Include at least one layperson on each assessment panel. In the same way that Animal Ethics committees are not made up entirely of scientists, I’m afraid I think there is a need for more diversity on arts funding panels. A layperson would be a good start, but thinking laterally and including someone along the lines of a working school teacher or an aged care worker where relevant (in addition to the layperson) might help improve the selection of projects that have relevance to Australians at different stages of their life for example.

Allow for only one 6 year grant per organisation every 12 years (or similar). There is a potential concern that organisations can fall into grant dependence, and knowing that you have 6 years of funding and only 6 years is a good way to stimulate some serious thought about how to continue operating past the 6 year line. Now, this might simply result in people shutting down their organisation every 6 years and starting a new one that does the same thing… although I would imagine that would be easy enough to spot and at the very least the practise could be unofficially frowned upon and count as a strike against funding.

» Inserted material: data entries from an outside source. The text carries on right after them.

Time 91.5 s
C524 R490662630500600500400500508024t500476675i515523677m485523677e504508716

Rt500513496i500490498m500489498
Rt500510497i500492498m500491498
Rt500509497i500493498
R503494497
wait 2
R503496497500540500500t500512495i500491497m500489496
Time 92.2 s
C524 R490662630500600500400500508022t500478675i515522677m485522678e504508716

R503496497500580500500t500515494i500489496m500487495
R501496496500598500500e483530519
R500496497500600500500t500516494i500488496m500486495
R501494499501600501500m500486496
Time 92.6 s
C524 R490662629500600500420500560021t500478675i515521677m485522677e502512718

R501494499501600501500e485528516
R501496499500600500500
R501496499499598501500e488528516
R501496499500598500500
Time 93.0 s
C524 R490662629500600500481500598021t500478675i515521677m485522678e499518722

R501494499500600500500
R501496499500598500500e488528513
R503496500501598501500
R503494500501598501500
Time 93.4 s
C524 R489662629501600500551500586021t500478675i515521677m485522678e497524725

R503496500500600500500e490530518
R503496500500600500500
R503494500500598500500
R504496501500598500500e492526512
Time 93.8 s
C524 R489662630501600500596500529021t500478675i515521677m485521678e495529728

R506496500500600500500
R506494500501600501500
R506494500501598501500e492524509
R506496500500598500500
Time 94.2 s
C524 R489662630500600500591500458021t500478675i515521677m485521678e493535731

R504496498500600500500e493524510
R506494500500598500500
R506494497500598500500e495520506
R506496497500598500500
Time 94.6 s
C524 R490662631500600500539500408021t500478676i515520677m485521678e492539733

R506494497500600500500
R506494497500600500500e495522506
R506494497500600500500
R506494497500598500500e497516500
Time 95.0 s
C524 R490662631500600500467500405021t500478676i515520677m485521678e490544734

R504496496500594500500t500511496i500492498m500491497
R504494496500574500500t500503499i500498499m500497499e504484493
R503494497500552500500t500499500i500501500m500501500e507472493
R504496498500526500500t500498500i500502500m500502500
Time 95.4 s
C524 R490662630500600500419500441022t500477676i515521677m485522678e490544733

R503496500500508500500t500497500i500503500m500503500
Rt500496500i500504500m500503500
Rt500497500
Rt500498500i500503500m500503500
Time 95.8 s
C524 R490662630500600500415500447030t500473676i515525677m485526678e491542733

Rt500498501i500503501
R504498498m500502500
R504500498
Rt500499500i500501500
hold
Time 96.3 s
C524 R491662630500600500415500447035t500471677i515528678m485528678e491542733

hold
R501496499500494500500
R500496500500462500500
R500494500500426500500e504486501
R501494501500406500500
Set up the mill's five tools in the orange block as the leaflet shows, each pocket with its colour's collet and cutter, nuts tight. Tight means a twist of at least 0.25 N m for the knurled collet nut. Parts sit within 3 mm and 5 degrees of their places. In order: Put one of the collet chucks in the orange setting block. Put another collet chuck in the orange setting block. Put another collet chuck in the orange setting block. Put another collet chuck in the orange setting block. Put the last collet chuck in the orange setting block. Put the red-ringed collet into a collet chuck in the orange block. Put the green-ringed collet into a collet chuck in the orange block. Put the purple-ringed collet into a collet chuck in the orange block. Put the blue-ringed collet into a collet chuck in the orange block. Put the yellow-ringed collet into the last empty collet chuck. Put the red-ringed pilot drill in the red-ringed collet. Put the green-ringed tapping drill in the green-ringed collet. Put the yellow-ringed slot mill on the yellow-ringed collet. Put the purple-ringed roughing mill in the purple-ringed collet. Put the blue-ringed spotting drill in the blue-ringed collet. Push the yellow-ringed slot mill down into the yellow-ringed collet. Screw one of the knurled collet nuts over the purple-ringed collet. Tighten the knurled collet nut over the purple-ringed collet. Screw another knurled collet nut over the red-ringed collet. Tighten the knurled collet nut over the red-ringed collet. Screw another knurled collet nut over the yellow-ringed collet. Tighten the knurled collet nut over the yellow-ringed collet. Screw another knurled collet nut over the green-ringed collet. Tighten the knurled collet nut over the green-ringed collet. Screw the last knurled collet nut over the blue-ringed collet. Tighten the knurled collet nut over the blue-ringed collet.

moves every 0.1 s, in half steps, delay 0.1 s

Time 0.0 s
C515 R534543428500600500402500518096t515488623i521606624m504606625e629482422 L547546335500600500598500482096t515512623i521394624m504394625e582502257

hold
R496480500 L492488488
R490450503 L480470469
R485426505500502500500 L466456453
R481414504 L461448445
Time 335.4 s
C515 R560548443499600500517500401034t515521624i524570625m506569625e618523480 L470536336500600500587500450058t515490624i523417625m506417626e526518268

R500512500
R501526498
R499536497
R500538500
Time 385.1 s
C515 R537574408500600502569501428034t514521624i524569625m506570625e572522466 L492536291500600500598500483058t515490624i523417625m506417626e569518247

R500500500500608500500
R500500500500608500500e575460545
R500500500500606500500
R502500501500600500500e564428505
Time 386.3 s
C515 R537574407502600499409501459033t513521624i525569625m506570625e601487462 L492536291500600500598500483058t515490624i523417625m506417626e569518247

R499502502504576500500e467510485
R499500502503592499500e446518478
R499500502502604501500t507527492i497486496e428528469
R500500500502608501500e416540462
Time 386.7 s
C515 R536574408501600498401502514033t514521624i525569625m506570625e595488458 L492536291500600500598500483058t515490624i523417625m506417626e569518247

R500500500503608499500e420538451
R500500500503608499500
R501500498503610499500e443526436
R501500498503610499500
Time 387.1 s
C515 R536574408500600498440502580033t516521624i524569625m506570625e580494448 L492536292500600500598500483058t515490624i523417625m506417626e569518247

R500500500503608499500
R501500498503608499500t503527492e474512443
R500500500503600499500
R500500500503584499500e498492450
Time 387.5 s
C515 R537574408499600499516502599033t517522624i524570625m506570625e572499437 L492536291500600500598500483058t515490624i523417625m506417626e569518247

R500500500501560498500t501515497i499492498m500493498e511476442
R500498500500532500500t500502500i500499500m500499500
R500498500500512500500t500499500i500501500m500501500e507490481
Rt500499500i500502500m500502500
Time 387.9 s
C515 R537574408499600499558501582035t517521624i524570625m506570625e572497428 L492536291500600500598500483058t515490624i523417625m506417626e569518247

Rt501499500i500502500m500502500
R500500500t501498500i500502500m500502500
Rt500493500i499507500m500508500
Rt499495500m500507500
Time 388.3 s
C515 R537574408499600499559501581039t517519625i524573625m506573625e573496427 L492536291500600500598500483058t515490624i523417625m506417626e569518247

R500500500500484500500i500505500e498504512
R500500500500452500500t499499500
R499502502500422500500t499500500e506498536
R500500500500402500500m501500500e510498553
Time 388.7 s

Try to match funding closer to relevance. If we know that a huge percentage of Australians engage with art and culture through libraries, then it would perhaps behove the Australia Council to communicate to applicants that art events held in and around libraries would be favourably looked upon. Ditto for zoos and aquaria. There’s no reason that we couldn’t have more theatre or music performances in or near libraries and zoos. Cinema is obviously a trickier prospect, as these are commercial enterprises, but as cinema is the ‘cultural event’ attended by more Australians than any other event, it does seem some thought in that direction is needed also.

The problem, I feel, is that the Australia Council still gives off something of an impression that they are looking for ‘important art’ as defined by a relatively small coterie of the art in-tribe. Art and artists can unfortunately give off quite a strongly repellant vibe to anyone on the outside, and a tendency to use arts studies language (where it seems like every piece of art is involved in a ‘dialogue’, whatever that is) only enforces this. There perhaps remains a tendency to favour art that is attempting to be knowingly profound (wink, wink, nudge, look at my profundity), sophomoric even, rather than art that is accessible or merely aesthetic, emotionally moving or thoughtful.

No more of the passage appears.